Not all dementias are the same: orientation, attention and memory are worse in ALZ; while language skills, ability to name objects and hallucinations are worse in other dementia’s.Data analysis found the MOST to be more reliable over time and more accurate in identifying cognitively impaired patients than either the Folstein Mini Mental State Exam or the Mini-Cog. The MOST also measures changes in a patient’s memory over time. This permits the doctor to identify progressive loss or positive responses to treatment. Having a baseline tests done & repeated is really helpful to be realistic about what careplan to take. Same with scan on brain shrinkage & what part of the brain. My mom got tests & scans done annually for 5 years for the study group she was in, we were very fortunate to be in it. If they suggest that your mom participate in one and you have the ability to get her to the appointments and commit to a 2 - 3 year study, please do so. Good luck and take your iPad or kindle too.

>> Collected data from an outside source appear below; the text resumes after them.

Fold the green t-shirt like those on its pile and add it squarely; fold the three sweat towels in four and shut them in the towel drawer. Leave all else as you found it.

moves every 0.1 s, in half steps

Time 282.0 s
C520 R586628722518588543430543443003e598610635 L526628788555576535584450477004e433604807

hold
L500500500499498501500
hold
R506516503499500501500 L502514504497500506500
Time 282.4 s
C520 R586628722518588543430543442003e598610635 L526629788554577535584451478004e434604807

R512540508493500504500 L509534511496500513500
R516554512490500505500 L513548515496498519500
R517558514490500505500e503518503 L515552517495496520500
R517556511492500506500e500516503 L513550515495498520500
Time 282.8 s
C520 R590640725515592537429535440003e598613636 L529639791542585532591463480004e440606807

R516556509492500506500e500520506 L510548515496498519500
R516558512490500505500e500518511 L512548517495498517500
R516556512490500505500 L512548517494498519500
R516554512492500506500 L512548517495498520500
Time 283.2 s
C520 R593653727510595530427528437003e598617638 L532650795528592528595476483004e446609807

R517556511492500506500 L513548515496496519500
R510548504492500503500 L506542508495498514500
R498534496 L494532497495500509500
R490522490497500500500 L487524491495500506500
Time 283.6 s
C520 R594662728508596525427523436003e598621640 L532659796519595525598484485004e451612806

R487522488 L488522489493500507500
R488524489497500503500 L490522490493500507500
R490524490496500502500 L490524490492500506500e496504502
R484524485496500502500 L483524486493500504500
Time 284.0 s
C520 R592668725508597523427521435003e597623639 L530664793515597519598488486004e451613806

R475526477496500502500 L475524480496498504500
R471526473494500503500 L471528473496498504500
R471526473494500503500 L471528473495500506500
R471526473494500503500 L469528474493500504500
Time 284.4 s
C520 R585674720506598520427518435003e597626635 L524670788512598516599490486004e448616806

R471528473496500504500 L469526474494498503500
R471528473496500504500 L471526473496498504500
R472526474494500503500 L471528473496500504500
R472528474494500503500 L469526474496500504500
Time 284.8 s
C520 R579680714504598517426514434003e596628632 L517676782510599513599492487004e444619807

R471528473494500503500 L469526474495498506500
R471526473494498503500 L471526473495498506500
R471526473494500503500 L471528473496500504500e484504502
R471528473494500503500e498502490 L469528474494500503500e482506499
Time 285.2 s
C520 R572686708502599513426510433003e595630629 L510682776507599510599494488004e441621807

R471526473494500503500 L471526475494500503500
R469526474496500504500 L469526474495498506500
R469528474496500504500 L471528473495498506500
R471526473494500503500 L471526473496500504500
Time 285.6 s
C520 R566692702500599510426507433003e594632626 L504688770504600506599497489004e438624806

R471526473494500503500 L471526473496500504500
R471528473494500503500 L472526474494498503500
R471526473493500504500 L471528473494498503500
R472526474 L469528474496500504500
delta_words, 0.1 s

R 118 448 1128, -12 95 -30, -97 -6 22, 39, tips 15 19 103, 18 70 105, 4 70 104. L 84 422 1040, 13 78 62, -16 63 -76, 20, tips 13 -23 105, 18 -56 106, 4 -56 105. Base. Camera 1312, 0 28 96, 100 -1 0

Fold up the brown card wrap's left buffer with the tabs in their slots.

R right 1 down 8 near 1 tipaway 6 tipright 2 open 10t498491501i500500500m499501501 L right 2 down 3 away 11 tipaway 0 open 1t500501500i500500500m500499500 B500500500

I don't know if our Memory Clinics (I wish they wouldn't call them that because they're actually Brain Function Clinics, but anyway) work to quite the same system, but the other thing they did was interview us together (with my mother's agreement). This was partly to get accurate information about how she was functioning generally; partly to gauge how much she understood of what the clinic was all about and how much she wanted to know about her own condition; and partly to give me their assessment of how her dementia was progressing.
My experience was that it was interesting and useful, but yes do take a good book!
If you're concerned about mobility or hearing or sight or any practical issues like that, just flag them up to whoever takes charge of your mother - these people know what to do.